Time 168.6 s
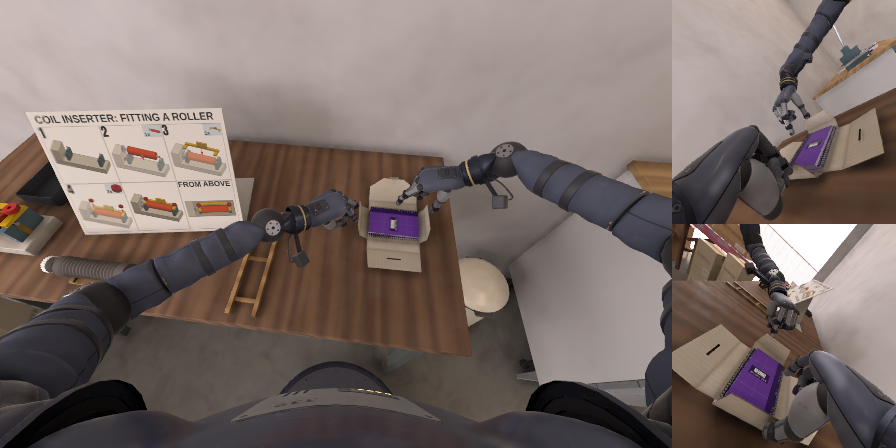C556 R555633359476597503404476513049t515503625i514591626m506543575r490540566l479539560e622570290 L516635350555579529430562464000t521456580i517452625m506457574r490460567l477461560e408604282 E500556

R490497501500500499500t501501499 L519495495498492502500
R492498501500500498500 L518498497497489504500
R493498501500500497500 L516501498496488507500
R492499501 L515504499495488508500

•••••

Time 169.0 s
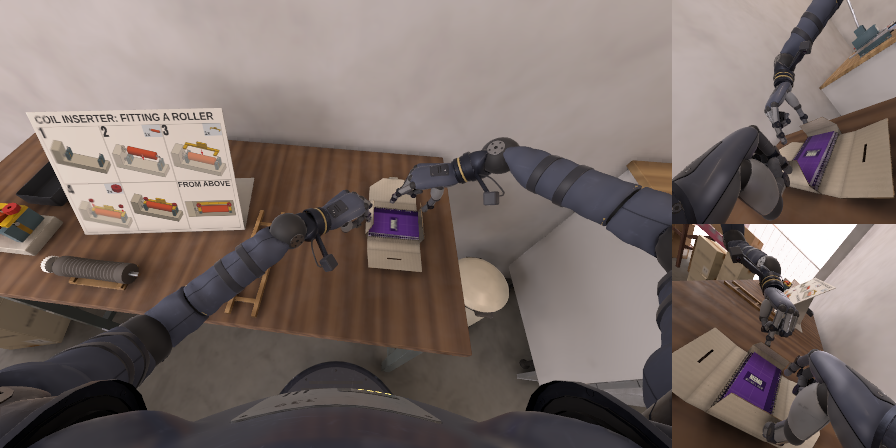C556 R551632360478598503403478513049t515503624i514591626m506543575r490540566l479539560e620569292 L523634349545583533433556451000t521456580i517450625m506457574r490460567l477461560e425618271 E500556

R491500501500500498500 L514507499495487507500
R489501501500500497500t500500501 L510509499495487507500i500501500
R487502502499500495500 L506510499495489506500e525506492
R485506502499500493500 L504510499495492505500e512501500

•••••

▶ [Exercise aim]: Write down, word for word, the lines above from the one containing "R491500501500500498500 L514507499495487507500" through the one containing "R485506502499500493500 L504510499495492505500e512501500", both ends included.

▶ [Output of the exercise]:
R491500501500500498500 L514507499495487507500
R489501501500500497500t500500501 L510509499495487507500i500501500
R487502502499500495500 L506510499495489506500e525506492
R485506502499500493500 L504510499495492505500e512501500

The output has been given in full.